Amazon.co.uk Review
Brian Froud is an artist with a flair for subtly coloured fantasy. Here he revisits the ethereal territory of his art books
Faeries (with Alan Lee) and the comic- gruesome
Lady Cottington's Pressed Fairy Book (with Terry Jones)--the latter a Hugo award winner. Froud has a whole philosophy of faeries and their reality which some readers may find a bit woozily "New Age", though traditional lore and Jungian archetypes are also discussed. Symbolising his sense that "good" and "bad" can shift with viewpoint, this large-format volume consists of
Good Faeries and
Bad Faeries bound back to back, each upside down relative to the other. The fine artwork offers more variety than you might expect from this subject: traditional faeries, grotesques and comic figures (in both sections), horrors, abstract energy patterns, and crowded, symbolic scenes reminiscent of Hieronymus Bosch or Richard Dadd.
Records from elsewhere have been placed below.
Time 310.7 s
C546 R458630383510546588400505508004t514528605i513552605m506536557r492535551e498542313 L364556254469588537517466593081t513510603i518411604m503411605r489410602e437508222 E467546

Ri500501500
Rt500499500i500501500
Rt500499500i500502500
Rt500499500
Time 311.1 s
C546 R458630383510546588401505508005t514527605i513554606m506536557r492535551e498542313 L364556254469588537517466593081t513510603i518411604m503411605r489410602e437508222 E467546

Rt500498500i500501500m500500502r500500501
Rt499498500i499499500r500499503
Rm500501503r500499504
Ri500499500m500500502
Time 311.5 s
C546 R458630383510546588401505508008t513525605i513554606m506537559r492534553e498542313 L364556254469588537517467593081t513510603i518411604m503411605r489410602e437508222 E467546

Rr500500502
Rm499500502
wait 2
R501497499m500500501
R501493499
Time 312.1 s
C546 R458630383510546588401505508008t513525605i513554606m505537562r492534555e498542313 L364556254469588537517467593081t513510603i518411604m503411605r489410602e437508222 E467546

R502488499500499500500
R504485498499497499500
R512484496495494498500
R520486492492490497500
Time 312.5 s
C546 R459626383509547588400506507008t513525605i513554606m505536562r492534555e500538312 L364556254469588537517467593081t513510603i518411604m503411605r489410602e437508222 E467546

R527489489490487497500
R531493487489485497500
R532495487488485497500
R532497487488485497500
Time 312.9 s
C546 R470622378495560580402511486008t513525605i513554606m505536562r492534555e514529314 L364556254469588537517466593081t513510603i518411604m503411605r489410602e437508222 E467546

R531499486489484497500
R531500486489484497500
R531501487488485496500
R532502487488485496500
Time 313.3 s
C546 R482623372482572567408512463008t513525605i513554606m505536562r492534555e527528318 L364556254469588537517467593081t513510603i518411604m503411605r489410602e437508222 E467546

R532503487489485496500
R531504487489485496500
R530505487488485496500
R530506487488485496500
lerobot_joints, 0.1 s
Just as in
Paradise Lost, the bad guys can be more fun--from their hauntingly imagined Queen, through nasties like the Bigot Bogey and spirits of various dark emotions, to such familiar metaphorical nuisances as the Computer Glitch, Small Pang of Regret and Bad Hair Day Faery. Crammed with Froud's full-colour paintings, this is an attractive gift book. --
David Langford
--This text refers to the
Hardcover
edition.
Synopsis
A reversible volume in which good fairies such as the green man, the wood woman, and the pixies are described on one side, and bad fairies such the gnome, Black Annis, and Morgana le Fay are described on the other.